4. Le long et doux mijotage
Laissez l’alcool du vin s’évaporer pendant deux minutes, puis ajoutez les tomates concassées, le bâton de cannelle, les clous de girofle, les baies de piment de la Jamaïque, les feuilles de laurier et le sucre. Remuez bien pour homogénéiser la sauce. Remettez les morceaux de veau saisis dans la cocotte avec le jus qu’ils auraient pu rendre dans l’assiette. Le liquide doit presque recouvrir la viande. Si ce n’est pas le cas, vous pouvez ajouter un peu d’eau chaude ou de bouillon. Portez le tout à une très légère ébullition, puis baissez le feu au minimum, couvrez la cocotte et laissez mijoter tout doucement pendant au moins 2 heures et 30 minutes, voire 3 heures. Le secret d’un stifado réussi est une cuisson lente et à basse température. La viande doit devenir si tendre qu’elle se défait à la fourchette.
5. La touche finale
Après le temps de cuisson, retirez le couvercle. Si la sauce vous semble trop liquide, vous pouvez la laisser réduire à feu doux pendant 10 à 15 minutes à découvert. Goûtez et rectifiez l’assaisonnement en sel et en poivre si nécessaire. Retirez délicatement le bâton de cannelle et les feuilles de laurier avant de servir. Laissez reposer le plat une dizaine de minutes hors du feu, cela permettra aux saveurs de se diffuser parfaitement.
Mon astuce de chef
Le Stifado est encore meilleur réchauffé le lendemain. N’hésitez pas à le préparer la veille. Les arômes des épices auront eu tout le temps de s’infuser dans la viande et la sauce, rendant le plat encore plus complexe et savoureux. Pour une diffusion parfaite des saveurs sans avoir à chercher les épices à la fin, créez un bouquet garni : enfermez les clous de girofle, les baies de piment et le laurier dans une petite compresse de gaze nouée avec de la ficelle de cuisine.

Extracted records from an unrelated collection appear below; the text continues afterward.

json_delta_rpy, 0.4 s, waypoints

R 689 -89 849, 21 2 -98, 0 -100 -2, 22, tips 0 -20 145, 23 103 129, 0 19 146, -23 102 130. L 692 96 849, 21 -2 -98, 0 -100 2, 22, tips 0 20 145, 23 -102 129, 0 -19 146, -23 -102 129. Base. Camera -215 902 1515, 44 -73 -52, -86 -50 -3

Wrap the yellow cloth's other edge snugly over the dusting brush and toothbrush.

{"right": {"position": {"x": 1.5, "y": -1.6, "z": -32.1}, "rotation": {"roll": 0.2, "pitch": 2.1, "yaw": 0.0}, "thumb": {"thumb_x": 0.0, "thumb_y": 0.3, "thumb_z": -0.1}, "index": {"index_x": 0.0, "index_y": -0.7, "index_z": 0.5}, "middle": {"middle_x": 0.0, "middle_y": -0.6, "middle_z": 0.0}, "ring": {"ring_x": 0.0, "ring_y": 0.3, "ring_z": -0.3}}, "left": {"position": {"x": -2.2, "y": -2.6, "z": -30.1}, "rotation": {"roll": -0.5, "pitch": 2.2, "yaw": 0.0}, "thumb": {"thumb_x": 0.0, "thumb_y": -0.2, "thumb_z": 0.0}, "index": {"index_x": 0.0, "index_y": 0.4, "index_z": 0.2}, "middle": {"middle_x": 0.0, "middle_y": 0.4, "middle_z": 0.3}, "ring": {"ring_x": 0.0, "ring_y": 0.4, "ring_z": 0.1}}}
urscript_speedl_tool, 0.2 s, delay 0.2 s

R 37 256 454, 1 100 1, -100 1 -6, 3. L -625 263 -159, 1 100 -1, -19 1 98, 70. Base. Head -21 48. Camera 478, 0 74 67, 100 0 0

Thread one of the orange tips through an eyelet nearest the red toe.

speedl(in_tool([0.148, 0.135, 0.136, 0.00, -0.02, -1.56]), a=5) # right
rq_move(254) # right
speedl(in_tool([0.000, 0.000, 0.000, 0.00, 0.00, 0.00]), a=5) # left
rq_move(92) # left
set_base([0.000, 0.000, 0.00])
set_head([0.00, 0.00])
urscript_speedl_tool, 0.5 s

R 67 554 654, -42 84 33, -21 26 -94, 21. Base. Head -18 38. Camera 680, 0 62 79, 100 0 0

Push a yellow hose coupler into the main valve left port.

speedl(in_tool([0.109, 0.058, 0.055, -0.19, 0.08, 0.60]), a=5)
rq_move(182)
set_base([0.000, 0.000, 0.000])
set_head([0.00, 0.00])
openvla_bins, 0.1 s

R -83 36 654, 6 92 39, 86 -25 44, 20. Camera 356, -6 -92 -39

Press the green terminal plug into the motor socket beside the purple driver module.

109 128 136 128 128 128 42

L’accord parfait : quel vin pour sublimer votre Stifado ?
Pour accompagner la richesse aromatique de ce plat, un vin rouge avec du caractère est de mise. L’accord régional est souvent une valeur sûre : cherchez un Agiorgitiko de Némée, un vin grec aux tanins souples et aux arômes de fruits rouges et d’épices qui épousera à merveille la sauce. Si vous préférez rester en France, orientez-vous vers la vallée du Rhône. Un Côtes-du-Rhône Villages, un Gigondas ou un Vacqueyras, avec leurs notes de garrigue et d’épices, offriront un dialogue harmonieux avec le plat.
Le Stifado, un héritage culinaire entre Venise et la Grèce
Le nom ‘Stifado’ provient de l’italien ‘stufato’, qui signifie ‘ragoût’ ou ‘à l’étouffée’. Ce plat témoigne de la longue présence vénitienne en Grèce et dans les îles Ioniennes, du 13ème au 18ème siècle. Les Vénitiens ont introduit cette technique de cuisson lente qui sublime les viandes les plus modestes. Les Grecs se la sont appropriée en y ajoutant leurs propres trésors : l’huile d’olive, le vin rouge local et surtout ce mélange d’épices si caractéristique, avec la cannelle en vedette. C’est aujourd’hui un pilier de la cuisine familiale, un plat réconfortant que l’on partage lors des froides journées d’hiver.